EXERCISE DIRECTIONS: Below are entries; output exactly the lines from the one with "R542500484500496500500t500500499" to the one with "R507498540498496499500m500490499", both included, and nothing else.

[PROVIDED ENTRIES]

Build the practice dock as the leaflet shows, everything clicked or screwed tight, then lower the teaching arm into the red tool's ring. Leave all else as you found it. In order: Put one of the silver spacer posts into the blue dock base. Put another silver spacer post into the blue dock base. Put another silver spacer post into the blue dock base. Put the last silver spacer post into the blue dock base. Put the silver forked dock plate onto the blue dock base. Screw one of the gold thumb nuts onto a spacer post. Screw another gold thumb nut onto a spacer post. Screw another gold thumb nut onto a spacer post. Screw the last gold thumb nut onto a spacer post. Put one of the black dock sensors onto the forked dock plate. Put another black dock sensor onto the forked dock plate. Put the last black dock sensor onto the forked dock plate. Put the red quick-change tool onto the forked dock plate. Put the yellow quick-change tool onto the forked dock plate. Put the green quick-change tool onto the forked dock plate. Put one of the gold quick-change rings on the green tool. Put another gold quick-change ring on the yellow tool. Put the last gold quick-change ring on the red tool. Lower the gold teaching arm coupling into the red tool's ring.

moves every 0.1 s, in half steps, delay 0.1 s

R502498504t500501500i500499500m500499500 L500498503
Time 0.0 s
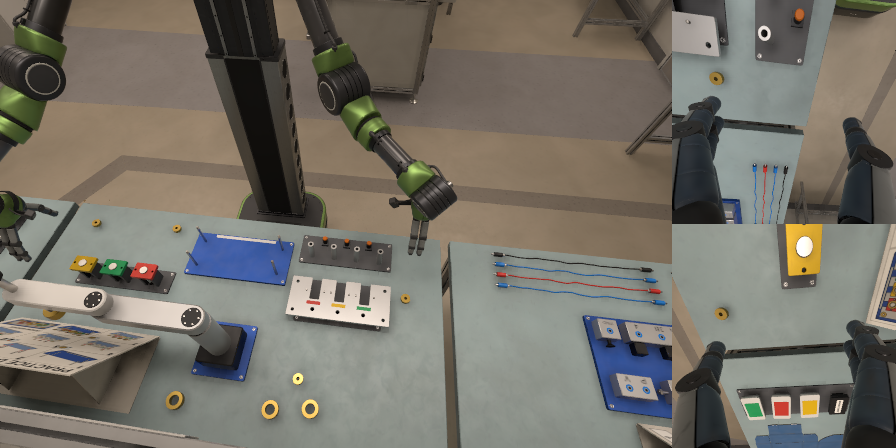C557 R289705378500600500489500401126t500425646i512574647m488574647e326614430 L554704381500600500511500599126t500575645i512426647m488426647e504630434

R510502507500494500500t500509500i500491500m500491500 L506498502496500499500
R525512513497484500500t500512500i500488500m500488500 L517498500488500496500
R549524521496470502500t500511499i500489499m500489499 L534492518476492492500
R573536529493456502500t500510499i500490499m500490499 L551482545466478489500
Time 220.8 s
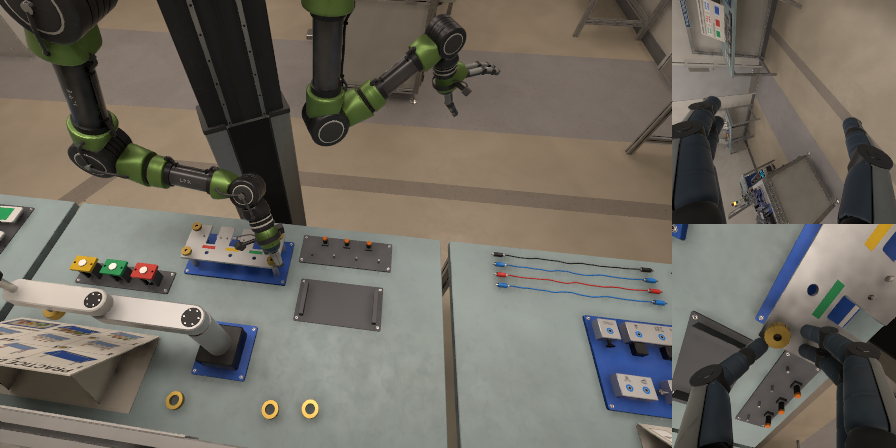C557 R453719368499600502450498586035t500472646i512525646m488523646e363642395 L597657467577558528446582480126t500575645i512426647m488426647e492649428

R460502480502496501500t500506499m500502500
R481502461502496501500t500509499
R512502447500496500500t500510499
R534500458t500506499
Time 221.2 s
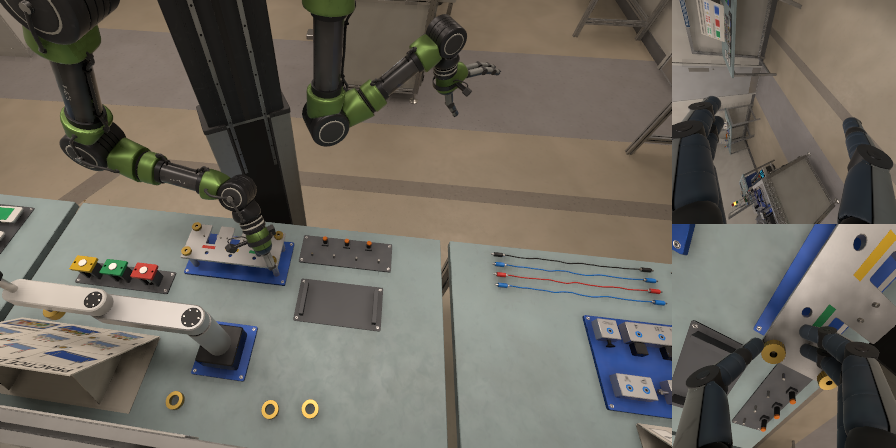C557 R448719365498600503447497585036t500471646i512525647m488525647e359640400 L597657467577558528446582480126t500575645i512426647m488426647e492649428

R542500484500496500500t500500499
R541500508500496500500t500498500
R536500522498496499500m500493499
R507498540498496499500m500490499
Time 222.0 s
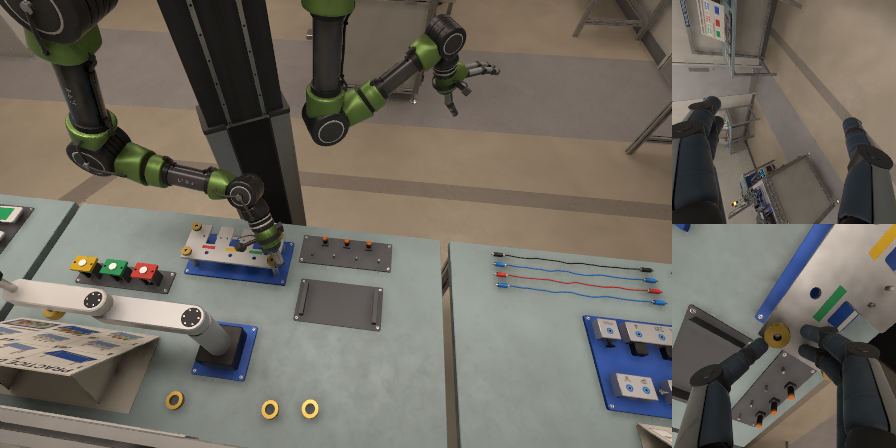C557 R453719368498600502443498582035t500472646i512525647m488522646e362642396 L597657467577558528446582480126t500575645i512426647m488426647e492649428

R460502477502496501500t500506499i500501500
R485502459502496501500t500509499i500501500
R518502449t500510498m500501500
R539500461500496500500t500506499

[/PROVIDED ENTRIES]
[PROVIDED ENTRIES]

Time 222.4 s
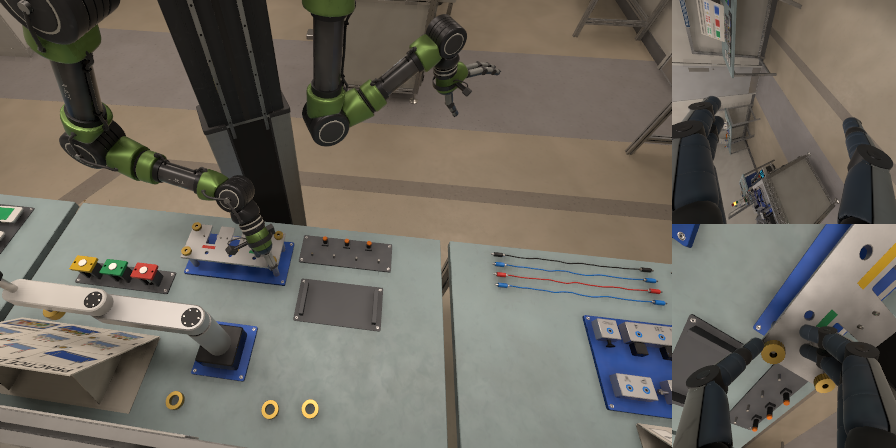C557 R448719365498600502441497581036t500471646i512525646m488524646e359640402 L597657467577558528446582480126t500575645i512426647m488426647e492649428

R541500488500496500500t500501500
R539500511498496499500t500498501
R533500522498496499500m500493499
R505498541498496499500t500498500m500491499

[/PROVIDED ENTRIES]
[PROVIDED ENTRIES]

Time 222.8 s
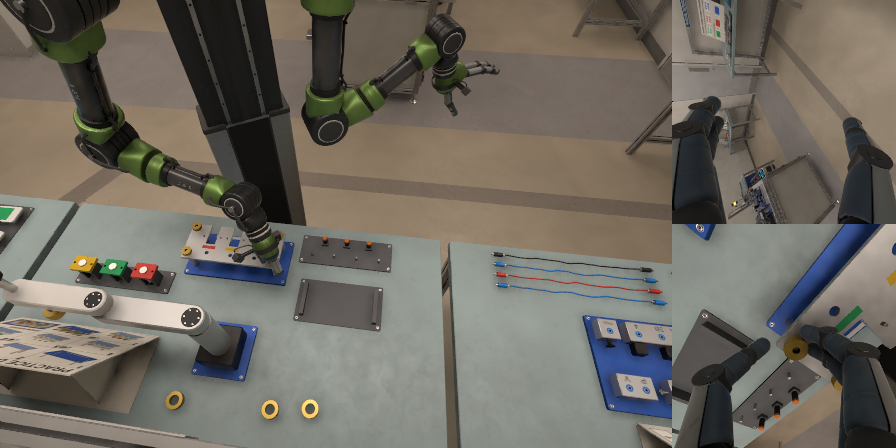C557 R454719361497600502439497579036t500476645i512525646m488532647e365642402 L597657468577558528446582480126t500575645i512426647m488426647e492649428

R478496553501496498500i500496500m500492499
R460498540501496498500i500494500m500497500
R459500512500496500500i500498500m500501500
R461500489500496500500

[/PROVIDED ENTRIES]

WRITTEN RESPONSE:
R542500484500496500500t500500499
R541500508500496500500t500498500
R536500522498496499500m500493499
R507498540498496499500m500490499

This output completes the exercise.